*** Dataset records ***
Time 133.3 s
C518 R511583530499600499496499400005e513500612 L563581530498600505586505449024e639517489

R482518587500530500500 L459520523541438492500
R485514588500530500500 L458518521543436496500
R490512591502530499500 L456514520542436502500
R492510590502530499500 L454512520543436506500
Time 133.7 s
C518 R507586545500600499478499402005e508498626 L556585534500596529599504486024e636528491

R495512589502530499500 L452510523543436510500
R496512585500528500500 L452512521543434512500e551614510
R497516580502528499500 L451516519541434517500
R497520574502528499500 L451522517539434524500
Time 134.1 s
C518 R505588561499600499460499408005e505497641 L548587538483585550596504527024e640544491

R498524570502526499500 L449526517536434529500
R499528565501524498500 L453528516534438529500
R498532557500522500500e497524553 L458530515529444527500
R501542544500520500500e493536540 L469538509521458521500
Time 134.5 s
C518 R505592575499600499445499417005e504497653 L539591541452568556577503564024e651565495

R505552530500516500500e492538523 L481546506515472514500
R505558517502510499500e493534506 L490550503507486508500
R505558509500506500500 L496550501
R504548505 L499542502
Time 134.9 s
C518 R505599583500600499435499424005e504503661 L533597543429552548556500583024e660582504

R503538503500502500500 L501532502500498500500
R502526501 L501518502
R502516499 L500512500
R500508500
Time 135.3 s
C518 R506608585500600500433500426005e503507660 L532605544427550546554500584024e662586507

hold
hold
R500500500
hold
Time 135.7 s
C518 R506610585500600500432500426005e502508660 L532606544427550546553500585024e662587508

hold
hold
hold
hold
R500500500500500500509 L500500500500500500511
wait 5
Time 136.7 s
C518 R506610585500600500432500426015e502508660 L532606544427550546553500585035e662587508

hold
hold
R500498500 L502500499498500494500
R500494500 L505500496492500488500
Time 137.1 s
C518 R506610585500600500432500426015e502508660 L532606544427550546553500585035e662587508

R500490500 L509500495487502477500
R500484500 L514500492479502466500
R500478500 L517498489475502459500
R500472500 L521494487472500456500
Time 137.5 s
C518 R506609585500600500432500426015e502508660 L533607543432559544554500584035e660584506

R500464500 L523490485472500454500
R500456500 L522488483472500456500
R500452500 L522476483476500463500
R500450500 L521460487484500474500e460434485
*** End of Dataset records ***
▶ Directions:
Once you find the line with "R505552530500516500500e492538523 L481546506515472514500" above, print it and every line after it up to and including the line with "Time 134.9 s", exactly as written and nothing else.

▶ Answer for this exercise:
R505552530500516500500e492538523 L481546506515472514500
R505558517502510499500e493534506 L490550503507486508500
R505558509500506500500 L496550501
R504548505 L499542502
Time 134.9 s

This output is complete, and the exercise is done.